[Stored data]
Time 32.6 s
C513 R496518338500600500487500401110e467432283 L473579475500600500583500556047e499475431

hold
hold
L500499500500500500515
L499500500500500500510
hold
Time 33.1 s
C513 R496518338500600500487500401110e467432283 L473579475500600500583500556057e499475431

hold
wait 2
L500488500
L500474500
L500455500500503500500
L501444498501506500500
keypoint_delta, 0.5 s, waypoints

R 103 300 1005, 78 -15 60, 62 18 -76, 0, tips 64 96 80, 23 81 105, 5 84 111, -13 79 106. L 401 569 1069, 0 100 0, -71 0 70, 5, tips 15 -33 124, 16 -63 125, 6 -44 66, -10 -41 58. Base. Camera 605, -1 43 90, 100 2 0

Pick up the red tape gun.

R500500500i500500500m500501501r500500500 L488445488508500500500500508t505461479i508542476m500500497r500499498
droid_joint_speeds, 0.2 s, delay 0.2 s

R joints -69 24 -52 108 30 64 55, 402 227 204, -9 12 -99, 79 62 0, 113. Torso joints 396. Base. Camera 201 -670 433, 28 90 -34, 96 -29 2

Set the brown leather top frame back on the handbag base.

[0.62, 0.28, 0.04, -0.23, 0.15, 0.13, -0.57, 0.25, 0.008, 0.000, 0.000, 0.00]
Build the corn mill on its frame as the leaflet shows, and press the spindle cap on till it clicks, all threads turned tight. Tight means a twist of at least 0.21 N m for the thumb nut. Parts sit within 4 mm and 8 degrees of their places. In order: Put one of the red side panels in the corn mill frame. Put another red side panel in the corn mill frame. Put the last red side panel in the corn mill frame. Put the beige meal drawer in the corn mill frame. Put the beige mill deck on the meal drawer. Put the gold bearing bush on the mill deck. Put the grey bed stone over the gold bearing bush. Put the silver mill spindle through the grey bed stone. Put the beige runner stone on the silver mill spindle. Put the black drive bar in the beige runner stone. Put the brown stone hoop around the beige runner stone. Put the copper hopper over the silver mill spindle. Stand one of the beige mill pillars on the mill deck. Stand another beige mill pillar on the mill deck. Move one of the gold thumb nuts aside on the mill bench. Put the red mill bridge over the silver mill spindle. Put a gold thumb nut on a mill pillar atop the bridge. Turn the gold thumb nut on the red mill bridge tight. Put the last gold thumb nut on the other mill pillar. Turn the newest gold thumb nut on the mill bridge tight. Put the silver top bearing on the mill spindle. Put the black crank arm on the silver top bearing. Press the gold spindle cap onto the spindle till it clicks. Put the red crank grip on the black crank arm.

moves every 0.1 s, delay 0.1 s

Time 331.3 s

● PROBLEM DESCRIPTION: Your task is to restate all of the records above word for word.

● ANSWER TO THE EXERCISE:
Time 32.6 s
C513 R496518338500600500487500401110e467432283 L473579475500600500583500556047e499475431

hold
hold
L500499500500500500515
L499500500500500500510
hold
Time 33.1 s
C513 R496518338500600500487500401110e467432283 L473579475500600500583500556057e499475431

hold
wait 2
L500488500
L500474500
L500455500500503500500
L501444498501506500500
keypoint_delta, 0.5 s, waypoints

R 103 300 1005, 78 -15 60, 62 18 -76, 0, tips 64 96 80, 23 81 105, 5 84 111, -13 79 106. L 401 569 1069, 0 100 0, -71 0 70, 5, tips 15 -33 124, 16 -63 125, 6 -44 66, -10 -41 58. Base. Camera 605, -1 43 90, 100 2 0

Pick up the red tape gun.

R500500500i500500500m500501501r500500500 L488445488508500500500500508t505461479i508542476m500500497r500499498
droid_joint_speeds, 0.2 s, delay 0.2 s

R joints -69 24 -52 108 30 64 55, 402 227 204, -9 12 -99, 79 62 0, 113. Torso joints 396. Base. Camera 201 -670 433, 28 90 -34, 96 -29 2

Set the brown leather top frame back on the handbag base.

[0.62, 0.28, 0.04, -0.23, 0.15, 0.13, -0.57, 0.25, 0.008, 0.000, 0.000, 0.00]
Build the corn mill on its frame as the leaflet shows, and press the spindle cap on till it clicks, all threads turned tight. Tight means a twist of at least 0.21 N m for the thumb nut. Parts sit within 4 mm and 8 degrees of their places. In order: Put one of the red side panels in the corn mill frame. Put another red side panel in the corn mill frame. Put the last red side panel in the corn mill frame. Put the beige meal drawer in the corn mill frame. Put the beige mill deck on the meal drawer. Put the gold bearing bush on the mill deck. Put the grey bed stone over the gold bearing bush. Put the silver mill spindle through the grey bed stone. Put the beige runner stone on the silver mill spindle. Put the black drive bar in the beige runner stone. Put the brown stone hoop around the beige runner stone. Put the copper hopper over the silver mill spindle. Stand one of the beige mill pillars on the mill deck. Stand another beige mill pillar on the mill deck. Move one of the gold thumb nuts aside on the mill bench. Put the red mill bridge over the silver mill spindle. Put a gold thumb nut on a mill pillar atop the bridge. Turn the gold thumb nut on the red mill bridge tight. Put the last gold thumb nut on the other mill pillar. Turn the newest gold thumb nut on the mill bridge tight. Put the silver top bearing on the mill spindle. Put the black crank arm on the silver top bearing. Press the gold spindle cap onto the spindle till it clicks. Put the red crank grip on the black crank arm.

moves every 0.1 s, delay 0.1 s

Time 331.3 s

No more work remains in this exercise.